Assuming we want to make reference to the mapping document in  
rationale (and perhaps in protocol), we need to conclude how to do that.



We also need to modify the mapping document to perform the sequence of  
mappings in an order that puts NFC mapping last and yet still reduce  
user surprise. Editors Hoffman and Resnick have this responsibility  
after the WG decides on which steps in which order are to be used.



We have already concluded (cf at IETF 74 and subsequently) that the  
strings that are actually registered must be in U-Label form (or A- 
Label form or both, assuming equivalence under the bidirectional  
punycoding mechanism). How ever these strings are arrived at, the  
registrant should have a clear understanding of the actual domain  
names that will be registered. I think this implies that there should  
not be implicit mappings undertaken by the zone registrar (using the  
term zone here in its most general sense, not just at TLD or SLD  
levels) that might make it ambiguous exactly what domain name will be  
found in the name server.



The procedure outlined in the mapping document is intended to provide  
a means of reducing user surprise in part by emulating prior to look  
up the behavior case insensitive behavior of the pure ASCII Domain  
Name regime of the past. It is also intended to assure that the labels  
used in the lookup process have characters expressed in Unicode Normal  
Form C.



I would like to propose the following ideas for discussion:



1. Mapping should NOT be a MUST on lookup, to allow for the fact that  
a substantial range of transformations may take place from the time a  
possible DNS reference is input into an application to the point where  
a DNS query is made. This suggests that RFC 2119 conformant language  
could read “mapping MAY be performed on lookup.”

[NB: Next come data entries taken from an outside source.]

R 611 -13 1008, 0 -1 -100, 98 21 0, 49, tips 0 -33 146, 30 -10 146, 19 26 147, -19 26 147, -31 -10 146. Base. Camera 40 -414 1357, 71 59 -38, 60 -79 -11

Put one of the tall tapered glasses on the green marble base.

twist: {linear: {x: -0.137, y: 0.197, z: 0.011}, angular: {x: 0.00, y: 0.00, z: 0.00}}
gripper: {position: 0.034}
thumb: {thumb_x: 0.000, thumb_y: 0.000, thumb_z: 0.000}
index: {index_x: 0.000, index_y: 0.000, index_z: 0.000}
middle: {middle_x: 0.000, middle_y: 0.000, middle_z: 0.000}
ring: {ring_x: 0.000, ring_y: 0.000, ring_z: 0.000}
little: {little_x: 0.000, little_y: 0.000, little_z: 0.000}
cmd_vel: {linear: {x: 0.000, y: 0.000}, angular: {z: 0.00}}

2. There has been discussion whether the mapping document should be  
silent with regard to RFC 2119 language. There is a range of opinions.  
Unless the WG comes to consensus on wording that meets the RFC 2119  
requirements, the document will remain the same. There remains a  
question of how the mapping document should be referred from the  
protocol document. The WG needs to come to consensus on that, applying  
the same requirements on meeting the RFC 2119 requirements.



3. We need to finalize the Tables document. The WG mailing list has  
been very active with discussions on this point. We must come to  
closure at this meeting on the content of Tables. It would be  
appreciated and the chair will attempt to enforce that we do not re- 
open matters upon which  the WG has already reached consensus.

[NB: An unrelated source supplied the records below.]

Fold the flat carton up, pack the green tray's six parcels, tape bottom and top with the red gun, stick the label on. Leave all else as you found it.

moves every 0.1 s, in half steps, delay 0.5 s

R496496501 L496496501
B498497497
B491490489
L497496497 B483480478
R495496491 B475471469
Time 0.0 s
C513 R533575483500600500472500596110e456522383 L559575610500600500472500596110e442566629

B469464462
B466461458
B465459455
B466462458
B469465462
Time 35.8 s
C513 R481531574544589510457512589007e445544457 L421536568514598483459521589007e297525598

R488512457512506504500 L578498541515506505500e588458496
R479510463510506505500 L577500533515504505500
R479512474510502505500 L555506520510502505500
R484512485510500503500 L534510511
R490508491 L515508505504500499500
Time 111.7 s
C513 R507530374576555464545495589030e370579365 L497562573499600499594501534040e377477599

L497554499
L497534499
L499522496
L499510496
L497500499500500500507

Specifically, Eszett(sharp S) is PVALID. ZWJ and ZWNJ are CONTEXTJ,  
TATWHEEL is DISALLOWED, Hangul JAMO are DISALLOWED, Final Sigma is  
PVALID.



Regarding Tables, Mark Davis appears to have captured section F  
(exceptions) as follows:





PVALID: // would otherwise have been DISALLOWED



  00DF; PVALID     # LATIN SMALL LETTER SHARP S

  03C2; PVALID     # GREEK SMALL LETTER FINAL SIGMA

  06FD; PVALID     # ARABIC SIGN SINDHI AMPERSAND

  06FE; PVALID     # ARABIC SIGN SINDHI POSTPOSITION MEN

  0F0B; PVALID     # TIBETAN MARK INTERSYLLABIC TSHEG

  3007; PVALID     # IDEOGRAPHIC NUMBER ZERO



CONTEXTO: // would otherwise have been DISALLOWED



  00B7; CONTEXTO   # MIDDLE DOT

  0375; CONTEXTO   # GREEK LOWER NUMERAL SIGN (KERAIA)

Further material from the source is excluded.